8 NOVEMBRE - ROMAN Argentine

Dans la préface qu'il signe à cet intrigant roman argentin, Rodrigo Fresan évoque à la fois "la nuit obscure de l'âme" de saint Jean de la Croix et l'univers de Philip K. Dick. A l'entendre, l'employé anonyme que l'on trouve au coeur du livre de Guillermo Saccomanno "n'est ni plus ni moins qu'un maillon de la chaîne attachée à la cheville des travailleurs saisis dans leur transe". La prose de l'ancien publicitaire et auteur de bandes dessinées lui paraît "décharnée et médullaire", la trame de son roman "impitoyable et sombre, admirable à tous égards".
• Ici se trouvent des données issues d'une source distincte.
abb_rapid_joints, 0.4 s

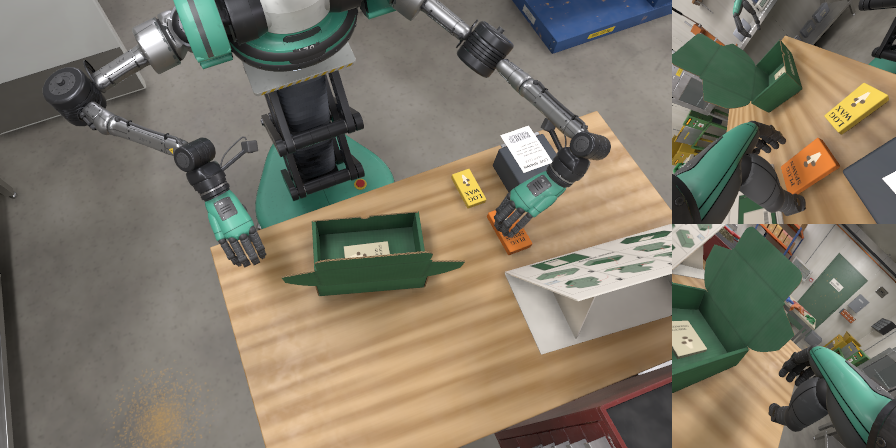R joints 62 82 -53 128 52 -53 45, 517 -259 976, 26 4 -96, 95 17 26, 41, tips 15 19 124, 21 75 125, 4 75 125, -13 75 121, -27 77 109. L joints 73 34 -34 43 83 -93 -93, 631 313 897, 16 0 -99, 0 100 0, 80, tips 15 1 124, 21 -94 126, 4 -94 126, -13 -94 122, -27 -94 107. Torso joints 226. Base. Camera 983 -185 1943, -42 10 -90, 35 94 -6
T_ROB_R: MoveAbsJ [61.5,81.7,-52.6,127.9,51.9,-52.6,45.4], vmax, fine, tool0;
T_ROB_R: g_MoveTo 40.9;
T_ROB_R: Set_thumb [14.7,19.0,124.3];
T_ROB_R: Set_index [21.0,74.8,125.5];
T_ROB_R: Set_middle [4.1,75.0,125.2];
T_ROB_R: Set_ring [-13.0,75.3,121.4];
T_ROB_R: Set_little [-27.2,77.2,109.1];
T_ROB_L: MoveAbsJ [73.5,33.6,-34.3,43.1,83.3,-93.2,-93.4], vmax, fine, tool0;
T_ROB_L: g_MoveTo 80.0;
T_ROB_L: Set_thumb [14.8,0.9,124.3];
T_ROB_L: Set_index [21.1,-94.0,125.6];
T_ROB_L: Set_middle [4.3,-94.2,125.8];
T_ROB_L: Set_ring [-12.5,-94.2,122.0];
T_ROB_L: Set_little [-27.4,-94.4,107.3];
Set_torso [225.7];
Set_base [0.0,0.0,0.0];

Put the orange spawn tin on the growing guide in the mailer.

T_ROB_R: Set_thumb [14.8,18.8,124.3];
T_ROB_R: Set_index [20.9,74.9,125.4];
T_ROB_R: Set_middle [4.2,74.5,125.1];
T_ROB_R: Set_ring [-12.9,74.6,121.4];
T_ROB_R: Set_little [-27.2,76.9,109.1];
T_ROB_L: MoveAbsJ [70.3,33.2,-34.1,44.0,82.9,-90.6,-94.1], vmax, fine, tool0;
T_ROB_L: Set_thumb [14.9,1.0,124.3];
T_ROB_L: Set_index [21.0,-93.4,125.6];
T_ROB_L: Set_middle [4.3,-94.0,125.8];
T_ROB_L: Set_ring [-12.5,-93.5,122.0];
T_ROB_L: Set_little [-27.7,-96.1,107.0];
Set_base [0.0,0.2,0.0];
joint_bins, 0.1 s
Le lecteur découvre ensuite une ville où patrouillent les hélicoptères, où l'on croise des "gamins zombies" et des "chiens clonés". C'est là qu'évolue un personnage aux gestes lents, fatigué et triste. Ce dernier a à sa disposition un ordinateur, des stylos, de l'encre, des cachets, des tampons, une gomme, un taille-crayon, un coupe-papier. "Il aime penser qu'il pourrait, malgré son caractère docile, et si les circonstances s'y prêtaient, devenir féroce", écrit Saccomanno de cet homme, qui a un chef, des collègues et une famille. A ce sujet, nous savons qu'il est marié à "un gros tas à la face chevaline", une femme "aigre et despotique" qui lui a donné des "ingrats bouffis" et mal élevés...

Persuadé d'être le meilleur, il lui arrive d'avoir des fantasmes immondes, mais il essaie toujours de "se fondre dans la masse, [de]ne jamais éveiller l'attention". Les heures supplémentaires ne font pas peur à l'antihéros de Saccomanno, bien au contraire. Un soir, le voici qui tombe nez à nez avec une jeune secrétaire. Elle habite une HLM où il la raccompagne en taxi, lui explique qu'il sort d'un naufrage sentimental et veut rester pour la nuit... Etonnant et oppressant, L'employé est, selon Fresan, "aussi sentimental, émouvant et désespérant qu'un tango bleu et triste chanté par un ordinateur devenu fou". On ne saurait mieux dire.